Еще внизу, у входных дверей, тетя Даша таинственно сообщает Тоне:

— Копченый приехал.

Тоня застает его в учительской и, конечно, у расписания. Он все такой же, похожий на утопленника, все в том же коричневом костюме, только, кажется, стал еще суше и темнее. И у Тони к нему по-прежнему страх и неприязнь.

Из пепельницы тянется вверх сизый табачный дымок. На скатерти классный журнал с потертыми углами и с красной цифрой «8»…

Пойдет или не пойдет? Как будто бы нет. Он как ни в чем не бывало читает газету. Тоня уходит в класс. Но только начинает урок, появляется Евский. Он входит, как будто к себе домой, не извинившись за опоздание. Привычно властная походка, небрежный кивок ученикам.

Теперь ботинки скрипят уже еле слышно — обносились. Сутулясь, идет между рядов. Втискивается на заднюю парту.

— Продолжим, — говорит Тоня и старается не смотреть на Евского.

Можно объяснить типовую задачу по учебнику, затем спросить учеников. Так проще и безопаснее. На этом пути почти не может быть неожиданностей. Так, вероятно, она и сделала бы, если бы не рассердилась. Но что это за начальственная манера опаздывать? Или ему хочется застать ее врасплох? Может быть, он думает, что она с учениками пляшет на уроках?

И она решает не изменять своему плану. Конечно, ей следовало вызвать сильного ученика, но она вызывает Митю. Он отвечает робея, но лучше обычного. Она хвалит его и даже заставляет себя улыбнуться. Потом выходит Зарепкин и, словно угадывая, что надо говорить, отвечает уверенно. Тоня благодарно смотрит ему в глаза. Оказывается, она все-таки их чему-то научила.

Постепенно Тоня обретает уверенность, и ребята это чувствуют. Краем глаза она поглядывает на Евского. Он ничего не пишет. «Считает, что и писать нечего», — соображает Тоня, но уже с безразличием. А потом она совсем забывает о нем. Одну за другой задает несколько мелких задач. Они ступеньками подводят к одной главной задаче, и когда Тоня дает ее, поднимается много рук. Почти всем хочется решить задачу. Только Мамылин не поднимает руки. Она вызывает его к доске. Подает циркуль и угольник. Мамылин стоит, опустив руки.

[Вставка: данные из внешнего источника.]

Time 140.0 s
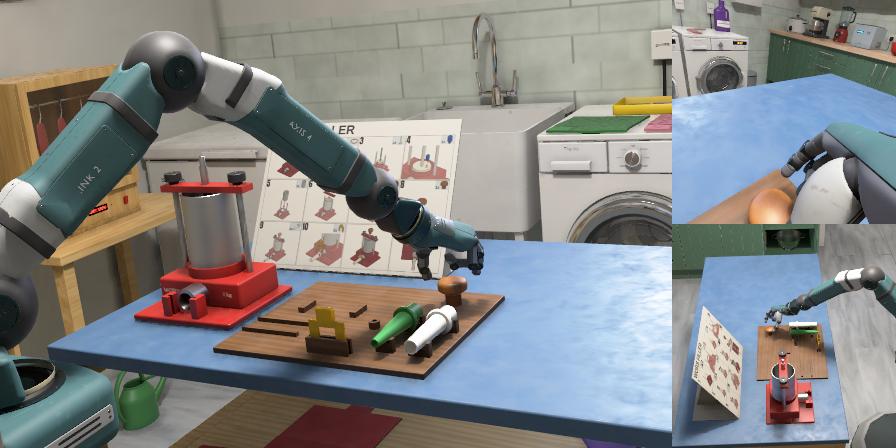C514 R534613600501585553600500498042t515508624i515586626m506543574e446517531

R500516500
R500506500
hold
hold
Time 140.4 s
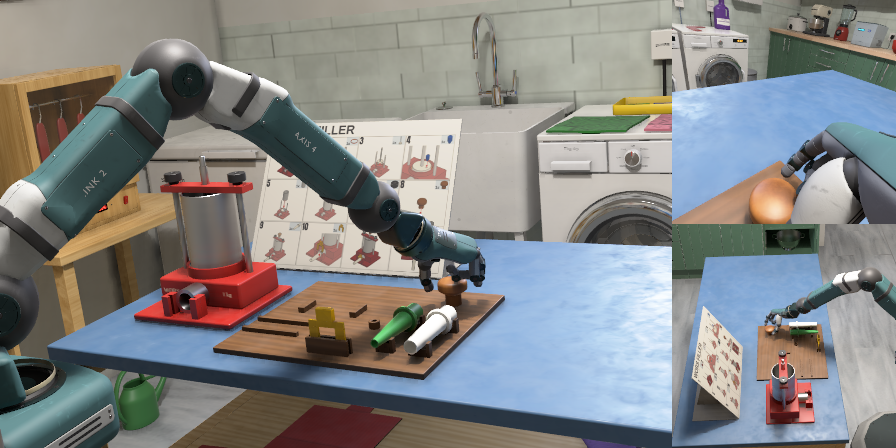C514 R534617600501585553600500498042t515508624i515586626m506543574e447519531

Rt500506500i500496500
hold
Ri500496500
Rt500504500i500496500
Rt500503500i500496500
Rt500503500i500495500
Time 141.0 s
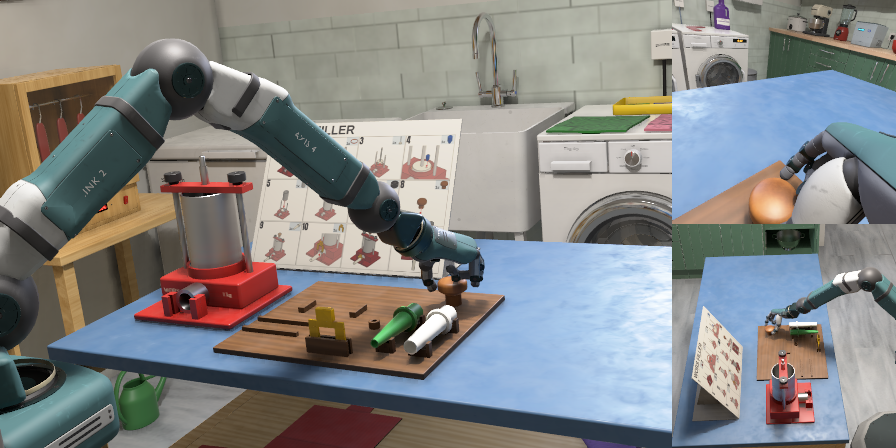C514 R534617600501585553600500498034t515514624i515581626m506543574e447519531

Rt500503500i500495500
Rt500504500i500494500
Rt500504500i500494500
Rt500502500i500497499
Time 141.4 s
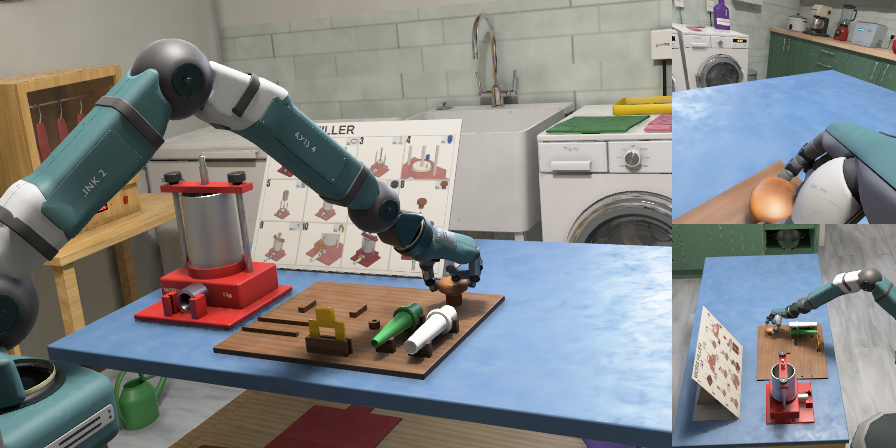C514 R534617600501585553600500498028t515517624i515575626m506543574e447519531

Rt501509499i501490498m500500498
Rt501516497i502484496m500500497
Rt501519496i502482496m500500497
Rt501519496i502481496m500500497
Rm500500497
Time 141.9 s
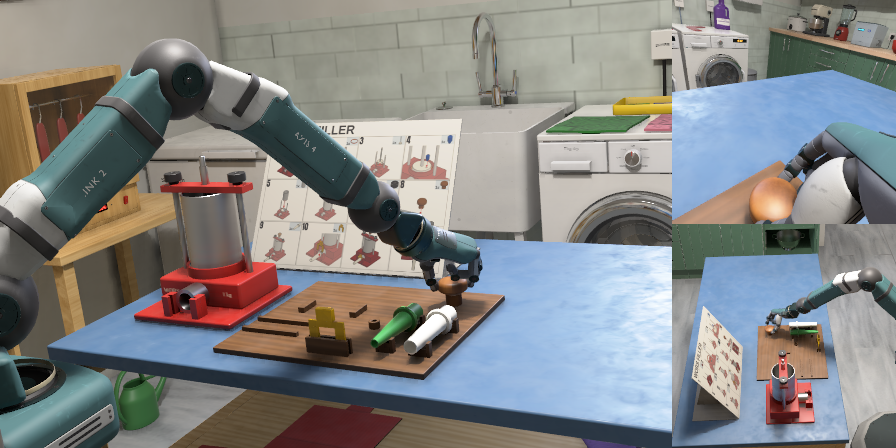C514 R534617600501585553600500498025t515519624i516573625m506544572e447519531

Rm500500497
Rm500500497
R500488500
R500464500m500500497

— Ты что? Не понял? Скажи теорему, которую я задавала повторить.

— Не повторял.

— Подай дневник. — Она ставит двойку. — Останься после уроков.

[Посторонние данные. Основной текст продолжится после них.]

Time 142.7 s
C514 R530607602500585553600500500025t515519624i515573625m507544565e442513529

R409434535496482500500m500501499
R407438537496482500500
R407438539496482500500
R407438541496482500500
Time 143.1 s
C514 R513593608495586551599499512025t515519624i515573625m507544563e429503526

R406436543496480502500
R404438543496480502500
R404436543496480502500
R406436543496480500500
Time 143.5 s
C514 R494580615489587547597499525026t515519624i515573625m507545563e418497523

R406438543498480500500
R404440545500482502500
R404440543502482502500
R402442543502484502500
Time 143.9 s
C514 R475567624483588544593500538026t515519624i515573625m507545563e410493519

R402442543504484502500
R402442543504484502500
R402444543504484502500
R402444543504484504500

А сама думает: «Что-то не так».

Выходит Соколов, проводит вспомогательную линию, затем Копейка. И все получается хорошо. И только в конце урока Тоня замечает свой просчет — за весь урок никто ничего не написал в тетради. И тотчас же ее уверенность в себе исчезает. Она подавленно умолкает, наспех дает задание…

В учительской Евский разговаривает с Хмелевым о вечерней школе, об использовании фонда всеобуча и даже не смотрит в сторону Тони. «Опять провалила», — думает она.

Она ждет Евского, но он не подходит, и она не решается напомнить о себе. Он что-то пишет в свою большую тетрадь, затем Евский и Хмелев одеваются и выходят, и тут она не может больше вытерпеть неопределенности, догоняет их в коридоре.

— А как же урок?

Евский слегка удивлен. Жует губами. Неторопливо произносит:

— Все не так! — И отворачивается.

— Идите отдыхайте, — советует Хмелев. — И, кстати, умойтесь, вы вся в мелу.

Тоня возвращается в учительскую и смотрится в зеркало. И вовсе не вся. Только бровь, щека да еще юбка. «Надо было по учебнику, — раскаивается она. — По-своему, по-своему… Вот и провалила».